Two input modes
- Microphone (live) — speak into the mic, see words appear in near-real-time.
- Audio/Video file — upload WAV, MP3, OGG, or FLAC; Speech Studio transcribes it.
Live microphone flow
- Pick Microphone.
- Select your input device from the system mic dropdown.
- (Optional) Set Record to MP3 or WAV to save a copy of the audio alongside the transcript.
- Pick a language, or leave on auto-detect.
- Click Start. Speak. Click Pause or Stop when done.
- Copy the transcript or save as a text file.
File upload flow
- Pick Audio/Video File.
- Click Browse, select a WAV, MP3, OGG, or FLAC file.
- Pick language (or auto).
- Click Start. Transcript generates in the right pane.
Quality settings
High (44.1kHz) is the default — rarely worth lowering.
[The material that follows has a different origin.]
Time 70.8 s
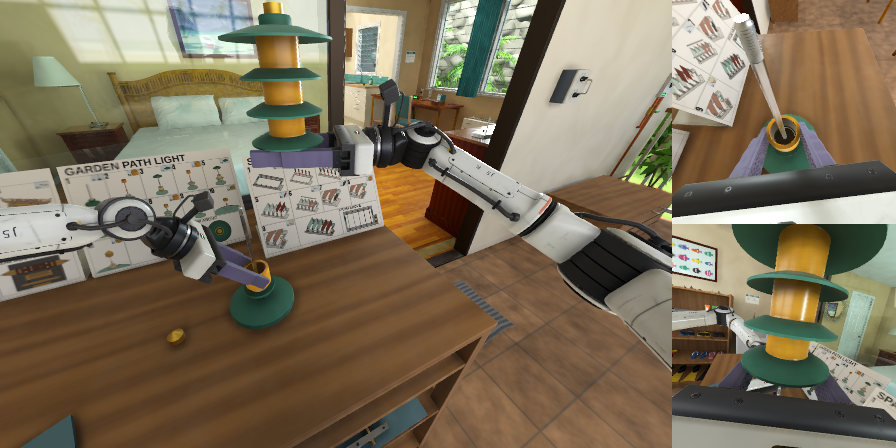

Lower settings trade accuracy for speed.
Languages
All 80+ Azure Speech languages. Multi-language audio (e.g. bilingual interview) works best if you specify both candidate languages in the advanced options.
Free tier
Transcription isn't available on Free. Pro gets 5 hours/month via your own Azure key.
Tips for best accuracy
- Quiet room, decent mic
- One speaker at a time (diarization is limited)
- If the source language is set correctly, accuracy jumps 10-20%
- For heavy accents, pick the specific regional variant (e.g. en-IN instead of en-US)